The LODEM Project - LOD for Enhancing Manga contents

What is LODEM (LOD for Enhancing Manga content) ?

Goal

Manga is becoming accessible through electronic books, web posting and sharing sites, SNS, and other various approaches on the Web. Manga on the Web is mostly provided using bitmap images, which are expressed as a set of fine dots for each page or several pages of manga. Therefore, the convenience of searching such manga content on the Web has fallen behind when compared to text or video content.

The purpose of this project is to allow for a high usage of manga content in the digital environment. We are working on the creation and technology development for metadata (i.e. data about data) about content of manga images. In detail, searching of manga content, such as text search and scene search, can be realized using our proposed metadata.

Characteristic

In Japan, 270,000 manga have been published and more than 10,000 new manga are published every year (according to Agency for Cultural Affairs Media Art database). It is quite difficult and labor-intensive to create specific metadata for a huge amount of manga.

To effectively create a vast quantity of manga metadata, this project adopts two-step approach to ensure quantity and quality of metadata creation: the first step is to create metadata by machines using programming, and the second step is to manually correct the errors in the created metadata.

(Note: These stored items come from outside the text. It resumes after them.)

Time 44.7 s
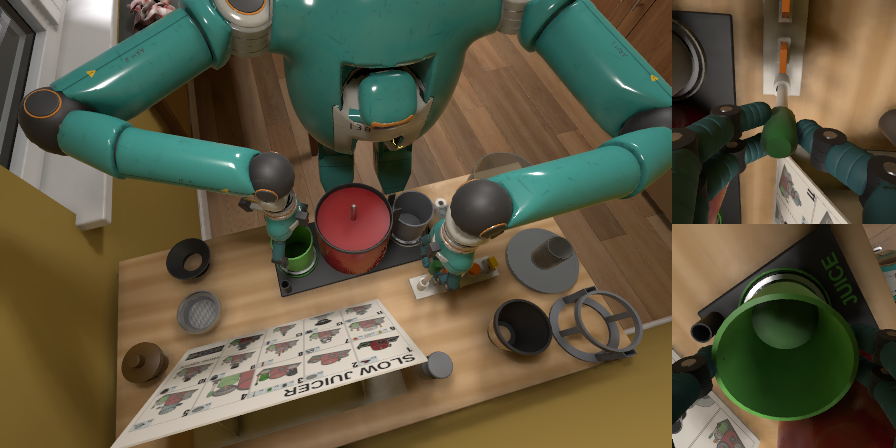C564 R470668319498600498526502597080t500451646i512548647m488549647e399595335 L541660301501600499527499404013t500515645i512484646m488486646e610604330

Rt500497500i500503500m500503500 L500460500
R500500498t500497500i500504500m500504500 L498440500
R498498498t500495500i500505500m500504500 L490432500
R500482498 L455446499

Metadata created in this project will be provided in the form of open data as Linked Open Data that can be readable by computers on the Web.

Subject 1. Metadata Creation for Manga Frame

Task 1. Identifying if manga frame areas are correct or not (time consumption: around 2 seconds per task)

This is a microtask to identify whether or not the extracted frame areas from manga images, made using a tool for automatic identification of frames, are correct.

There are already diverse approaches proposed for automatic identification of frames of manga images. However, the existing approaches have their own pros and cons, and an approach for general usage is not widespread.

In this project, we have developed an automatic frame identification tool named MangaCV using an improved and highly-precise identification algorithm. There were many errors in the identified frame areas in our experimental data created using this tool. In this microtask, workers are assigned to identify if a frame area is correct and create correct frame data.

*Manga images are from「ブラックジャックによろしく」(Author: Shuho Sato)

Perform Task

Task 2.　The order of frames in a page (time consumption: around 5 seconds per task)

The order of frames are essential to understand and process contents of manga. However, there are variety of patterns to express the order. It is difficult to identify all of them automatically. On the other side, human can understand the order of frames and read manga in almost cases. In this microtask, workers are assigned to select frames in a page in order.

*Manga images are from「飛ぶ東京　切符と花束　上・下」(Author: Hinata Kino)

タスクを行う

Subject 2. Metadata Creation for Dialog in Manga

Task 3.　The combination of dialogue and speaker (time consumption: around 3 seconds per task)

As same as the order of frames, the combination of dialogue and its speaker is easy to identify for human though it is still difficult by computer. In this microtask, workers are assigned to judge if the combination identified automatically is correct or not.